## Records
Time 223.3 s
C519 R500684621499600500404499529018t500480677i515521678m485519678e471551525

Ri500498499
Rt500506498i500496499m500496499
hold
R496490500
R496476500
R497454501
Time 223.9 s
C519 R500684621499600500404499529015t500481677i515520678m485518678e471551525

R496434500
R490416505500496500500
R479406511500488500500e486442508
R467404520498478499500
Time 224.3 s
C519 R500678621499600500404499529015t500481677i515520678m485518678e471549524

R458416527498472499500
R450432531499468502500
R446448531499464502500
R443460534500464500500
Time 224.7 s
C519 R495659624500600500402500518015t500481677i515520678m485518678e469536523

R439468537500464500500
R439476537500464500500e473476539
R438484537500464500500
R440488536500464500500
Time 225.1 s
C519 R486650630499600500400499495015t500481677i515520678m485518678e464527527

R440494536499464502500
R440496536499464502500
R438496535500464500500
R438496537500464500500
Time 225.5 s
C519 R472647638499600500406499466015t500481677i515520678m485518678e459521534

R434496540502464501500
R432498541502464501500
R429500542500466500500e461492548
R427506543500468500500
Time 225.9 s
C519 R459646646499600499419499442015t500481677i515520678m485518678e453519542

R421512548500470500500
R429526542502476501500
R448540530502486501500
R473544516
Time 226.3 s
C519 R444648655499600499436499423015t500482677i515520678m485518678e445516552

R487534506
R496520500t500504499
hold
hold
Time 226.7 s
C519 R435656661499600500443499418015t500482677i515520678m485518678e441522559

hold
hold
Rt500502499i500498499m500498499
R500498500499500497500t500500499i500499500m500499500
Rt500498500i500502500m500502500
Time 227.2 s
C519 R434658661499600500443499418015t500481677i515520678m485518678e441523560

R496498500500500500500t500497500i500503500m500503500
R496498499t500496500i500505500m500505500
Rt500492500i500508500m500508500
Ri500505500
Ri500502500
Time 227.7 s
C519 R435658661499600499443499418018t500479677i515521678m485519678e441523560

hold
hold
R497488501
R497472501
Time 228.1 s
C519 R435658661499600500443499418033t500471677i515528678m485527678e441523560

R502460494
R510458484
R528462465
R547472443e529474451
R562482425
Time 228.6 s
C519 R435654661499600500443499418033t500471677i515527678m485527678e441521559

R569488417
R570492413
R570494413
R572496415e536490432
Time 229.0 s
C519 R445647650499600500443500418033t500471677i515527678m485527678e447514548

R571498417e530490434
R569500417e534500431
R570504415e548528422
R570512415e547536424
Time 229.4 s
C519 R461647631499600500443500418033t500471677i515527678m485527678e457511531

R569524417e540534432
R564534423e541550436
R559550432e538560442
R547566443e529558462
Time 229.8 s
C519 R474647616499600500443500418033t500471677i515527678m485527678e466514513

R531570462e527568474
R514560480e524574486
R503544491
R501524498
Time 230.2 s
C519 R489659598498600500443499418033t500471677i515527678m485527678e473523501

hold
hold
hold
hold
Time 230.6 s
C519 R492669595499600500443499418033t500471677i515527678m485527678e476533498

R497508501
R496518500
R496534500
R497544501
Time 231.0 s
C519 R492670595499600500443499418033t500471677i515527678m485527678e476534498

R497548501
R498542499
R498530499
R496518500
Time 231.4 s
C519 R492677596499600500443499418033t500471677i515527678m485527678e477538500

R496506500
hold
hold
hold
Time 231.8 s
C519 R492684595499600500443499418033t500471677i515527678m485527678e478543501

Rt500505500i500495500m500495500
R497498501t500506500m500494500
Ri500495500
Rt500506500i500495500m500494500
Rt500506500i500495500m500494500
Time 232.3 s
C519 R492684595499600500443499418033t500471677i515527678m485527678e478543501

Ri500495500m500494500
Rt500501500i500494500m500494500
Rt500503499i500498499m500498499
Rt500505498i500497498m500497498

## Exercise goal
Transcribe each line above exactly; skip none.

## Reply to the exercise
Time 223.3 s
C519 R500684621499600500404499529018t500480677i515521678m485519678e471551525

Ri500498499
Rt500506498i500496499m500496499
hold
R496490500
R496476500
R497454501
Time 223.9 s
C519 R500684621499600500404499529015t500481677i515520678m485518678e471551525

R496434500
R490416505500496500500
R479406511500488500500e486442508
R467404520498478499500
Time 224.3 s
C519 R500678621499600500404499529015t500481677i515520678m485518678e471549524

R458416527498472499500
R450432531499468502500
R446448531499464502500
R443460534500464500500
Time 224.7 s
C519 R495659624500600500402500518015t500481677i515520678m485518678e469536523

R439468537500464500500
R439476537500464500500e473476539
R438484537500464500500
R440488536500464500500
Time 225.1 s
C519 R486650630499600500400499495015t500481677i515520678m485518678e464527527

R440494536499464502500
R440496536499464502500
R438496535500464500500
R438496537500464500500
Time 225.5 s
C519 R472647638499600500406499466015t500481677i515520678m485518678e459521534

R434496540502464501500
R432498541502464501500
R429500542500466500500e461492548
R427506543500468500500
Time 225.9 s
C519 R459646646499600499419499442015t500481677i515520678m485518678e453519542

R421512548500470500500
R429526542502476501500
R448540530502486501500
R473544516
Time 226.3 s
C519 R444648655499600499436499423015t500482677i515520678m485518678e445516552

R487534506
R496520500t500504499
hold
hold
Time 226.7 s
C519 R435656661499600500443499418015t500482677i515520678m485518678e441522559

hold
hold
Rt500502499i500498499m500498499
R500498500499500497500t500500499i500499500m500499500
Rt500498500i500502500m500502500
Time 227.2 s
C519 R434658661499600500443499418015t500481677i515520678m485518678e441523560

R496498500500500500500t500497500i500503500m500503500
R496498499t500496500i500505500m500505500
Rt500492500i500508500m500508500
Ri500505500
Ri500502500
Time 227.7 s
C519 R435658661499600499443499418018t500479677i515521678m485519678e441523560

hold
hold
R497488501
R497472501
Time 228.1 s
C519 R435658661499600500443499418033t500471677i515528678m485527678e441523560

R502460494
R510458484
R528462465
R547472443e529474451
R562482425
Time 228.6 s
C519 R435654661499600500443499418033t500471677i515527678m485527678e441521559

R569488417
R570492413
R570494413
R572496415e536490432
Time 229.0 s
C519 R445647650499600500443500418033t500471677i515527678m485527678e447514548

R571498417e530490434
R569500417e534500431
R570504415e548528422
R570512415e547536424
Time 229.4 s
C519 R461647631499600500443500418033t500471677i515527678m485527678e457511531

R569524417e540534432
R564534423e541550436
R559550432e538560442
R547566443e529558462
Time 229.8 s
C519 R474647616499600500443500418033t500471677i515527678m485527678e466514513

R531570462e527568474
R514560480e524574486
R503544491
R501524498
Time 230.2 s
C519 R489659598498600500443499418033t500471677i515527678m485527678e473523501

hold
hold
hold
hold
Time 230.6 s
C519 R492669595499600500443499418033t500471677i515527678m485527678e476533498

R497508501
R496518500
R496534500
R497544501
Time 231.0 s
C519 R492670595499600500443499418033t500471677i515527678m485527678e476534498

R497548501
R498542499
R498530499
R496518500
Time 231.4 s
C519 R492677596499600500443499418033t500471677i515527678m485527678e477538500

R496506500
hold
hold
hold
Time 231.8 s
C519 R492684595499600500443499418033t500471677i515527678m485527678e478543501

Rt500505500i500495500m500495500
R497498501t500506500m500494500
Ri500495500
Rt500506500i500495500m500494500
Rt500506500i500495500m500494500
Time 232.3 s
C519 R492684595499600500443499418033t500471677i515527678m485527678e478543501

Ri500495500m500494500
Rt500501500i500494500m500494500
Rt500503499i500498499m500498499
Rt500505498i500497498m500497498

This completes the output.